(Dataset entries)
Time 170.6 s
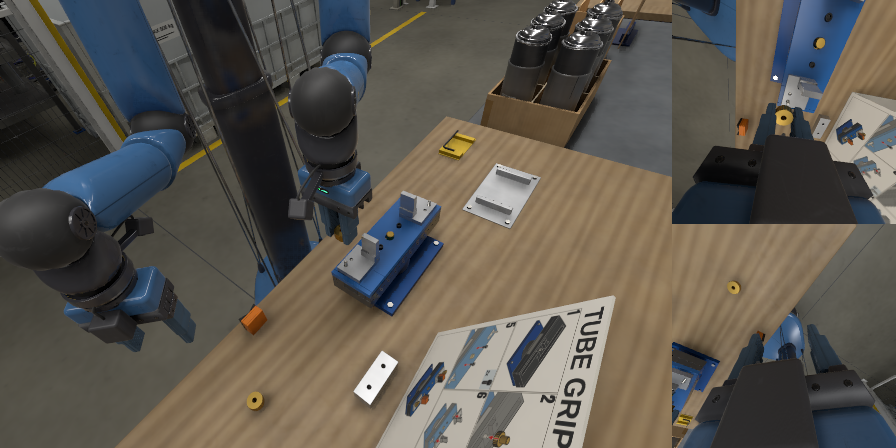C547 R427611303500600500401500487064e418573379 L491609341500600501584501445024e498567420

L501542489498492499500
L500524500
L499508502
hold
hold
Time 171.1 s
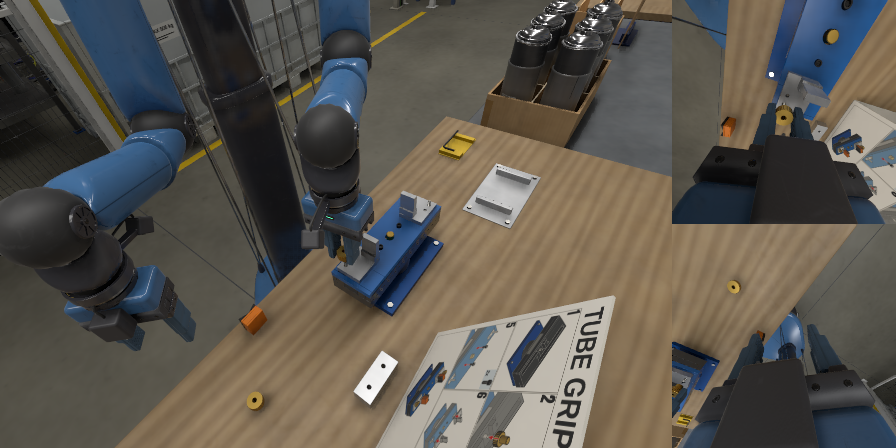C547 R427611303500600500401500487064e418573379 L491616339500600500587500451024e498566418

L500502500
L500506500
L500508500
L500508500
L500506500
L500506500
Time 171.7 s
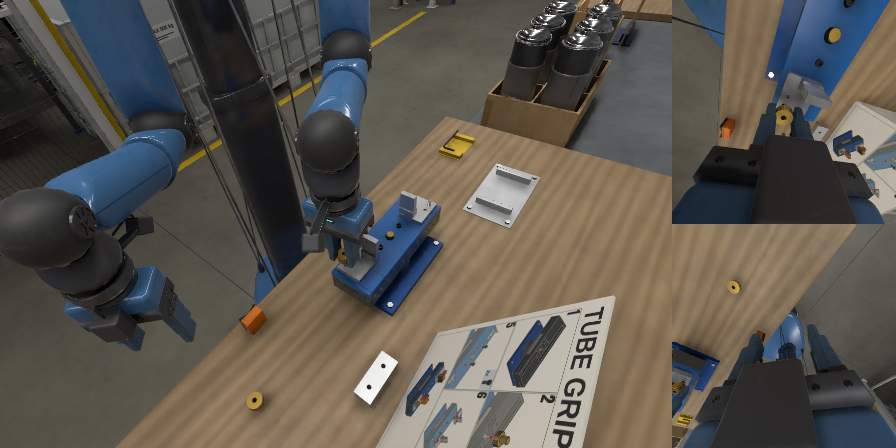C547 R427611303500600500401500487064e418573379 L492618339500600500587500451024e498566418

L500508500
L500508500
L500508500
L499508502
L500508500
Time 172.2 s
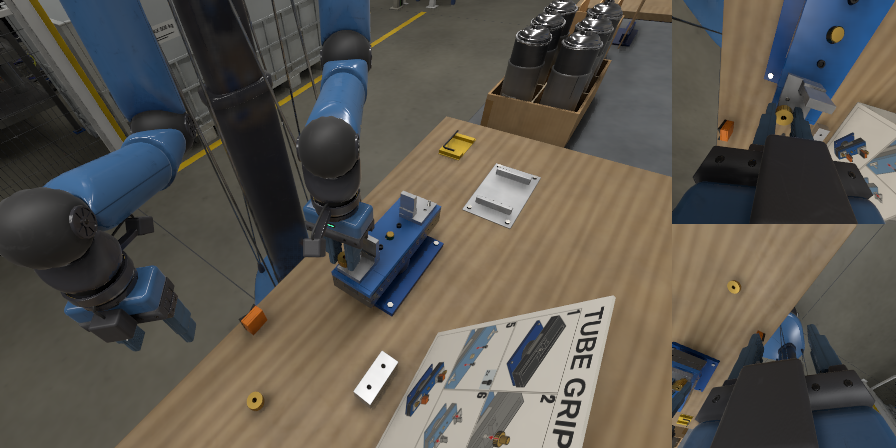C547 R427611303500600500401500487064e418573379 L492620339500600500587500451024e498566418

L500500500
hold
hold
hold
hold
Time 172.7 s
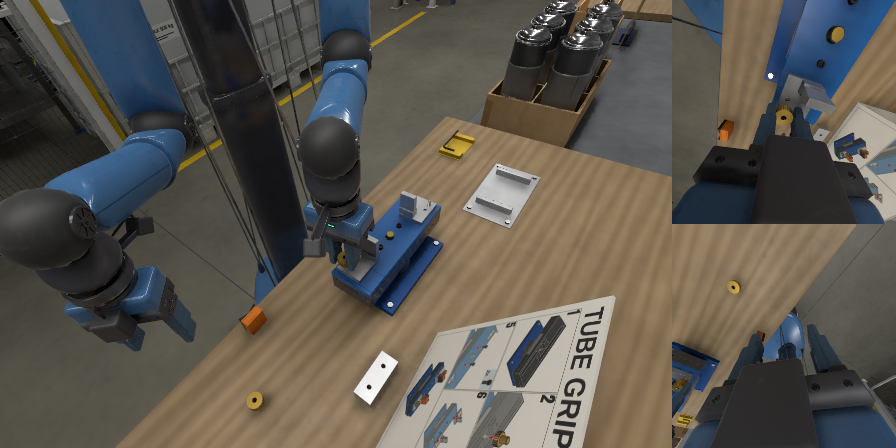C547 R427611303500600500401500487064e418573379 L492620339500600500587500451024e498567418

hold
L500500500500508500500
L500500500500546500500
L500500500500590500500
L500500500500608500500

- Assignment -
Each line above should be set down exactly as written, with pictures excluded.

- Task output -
Time 170.6 s
C547 R427611303500600500401500487064e418573379 L491609341500600501584501445024e498567420

L501542489498492499500
L500524500
L499508502
hold
hold
Time 171.1 s
C547 R427611303500600500401500487064e418573379 L491616339500600500587500451024e498566418

L500502500
L500506500
L500508500
L500508500
L500506500
L500506500
Time 171.7 s
C547 R427611303500600500401500487064e418573379 L492618339500600500587500451024e498566418

L500508500
L500508500
L500508500
L499508502
L500508500
Time 172.2 s
C547 R427611303500600500401500487064e418573379 L492620339500600500587500451024e498566418

L500500500
hold
hold
hold
hold
Time 172.7 s
C547 R427611303500600500401500487064e418573379 L492620339500600500587500451024e498567418

hold
L500500500500508500500
L500500500500546500500
L500500500500590500500
L500500500500608500500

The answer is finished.